Saturday, February 16, 2013

honesty

since this blog is about my health and wellness im going to delve into my mental health (issues) for a while.

when i was in my mid teens, some time after my mom was killed, i was diagnosed as borderline personality.. some of the symptoms include:

People with BPD are often uncertain about their identity. As a result, their interests and values may change rapidly.
People with BPD also tend to see things in terms of extremes, such as either all good or all bad. Their views of other people may change quickly. A person who is looked up to one day may be looked down on the next day. These suddenly shifting feelings often lead to intense and unstable relationships.
Other symptoms of BPD include:
  • Fear of being abandoned
  • Feelings of emptiness and boredom
  • Frequent displays of inappropriate anger
  • Impulsiveness with money, substance abuse, sexual relationships, binge eating, or shoplifting
  • Intolerance of being alone
  • Repeated crises and acts of self-injury, such as wrist cutting or overdosing
the only part of this thati dont feel like i have is the impulsiveness with money. im cheap as hell. but i often struggle with feeling alone, abandoned, angry, and i have had issues with self harm since i was about 13. in fact i still have issues with cutting myself. 

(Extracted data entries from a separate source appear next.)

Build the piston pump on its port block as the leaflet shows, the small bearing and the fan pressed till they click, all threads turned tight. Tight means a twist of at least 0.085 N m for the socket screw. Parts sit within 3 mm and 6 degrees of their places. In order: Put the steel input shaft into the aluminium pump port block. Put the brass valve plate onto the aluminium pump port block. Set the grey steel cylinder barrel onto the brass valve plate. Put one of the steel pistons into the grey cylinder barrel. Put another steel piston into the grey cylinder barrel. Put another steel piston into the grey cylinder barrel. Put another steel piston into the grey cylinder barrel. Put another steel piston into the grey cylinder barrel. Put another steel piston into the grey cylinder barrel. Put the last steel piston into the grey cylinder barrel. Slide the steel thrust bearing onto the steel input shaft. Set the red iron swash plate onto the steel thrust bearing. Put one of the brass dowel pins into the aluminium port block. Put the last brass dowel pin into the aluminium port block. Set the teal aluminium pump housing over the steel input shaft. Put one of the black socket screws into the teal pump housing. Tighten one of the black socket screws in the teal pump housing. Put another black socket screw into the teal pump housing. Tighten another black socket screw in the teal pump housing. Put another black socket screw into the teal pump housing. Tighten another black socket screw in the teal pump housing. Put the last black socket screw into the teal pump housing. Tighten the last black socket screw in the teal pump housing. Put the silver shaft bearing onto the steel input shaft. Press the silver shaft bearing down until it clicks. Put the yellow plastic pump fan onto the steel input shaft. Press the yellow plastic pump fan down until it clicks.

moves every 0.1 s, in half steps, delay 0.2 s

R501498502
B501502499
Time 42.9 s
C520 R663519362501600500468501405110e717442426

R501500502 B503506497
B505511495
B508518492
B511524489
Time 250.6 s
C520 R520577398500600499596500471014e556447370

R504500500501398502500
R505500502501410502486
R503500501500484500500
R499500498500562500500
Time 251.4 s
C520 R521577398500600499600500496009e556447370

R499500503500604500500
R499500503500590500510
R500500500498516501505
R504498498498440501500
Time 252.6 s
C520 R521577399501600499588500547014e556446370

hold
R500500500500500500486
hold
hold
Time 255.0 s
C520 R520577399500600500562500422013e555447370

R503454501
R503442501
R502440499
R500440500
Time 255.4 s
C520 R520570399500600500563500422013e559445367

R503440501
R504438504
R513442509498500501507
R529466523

this has reared its ugly head a lot in my life lately. i KNOW that i have a great life. i am able to stay at home and raise my kids, i have a wonderful husband who does everything he can to support me and works hard so that i am able to stay home. he doesnt have huge issues with the fact that i dont drive.. but yet i push and push at him because i really feel like i am unlovable. I know that i have to keep myself aware that this is a problem. i do not want to get put on meds for this, because i do not like big pharma. i want to take care of this with eating right and exercising, and taking herbal suplaments. everything i have read tells me that daily exercise, and eating right will help me to feel better, and just being mindful of what is going on in my head. i need to stop the negative thoughts before they consume me. i need to talk. i need to dance. i need to cuddle. i need to live. so i am going to find a place to volunteer... like the animal shelter, im going to give love to animals that have been thrown out.. im going to eat better, and dance and do my nails.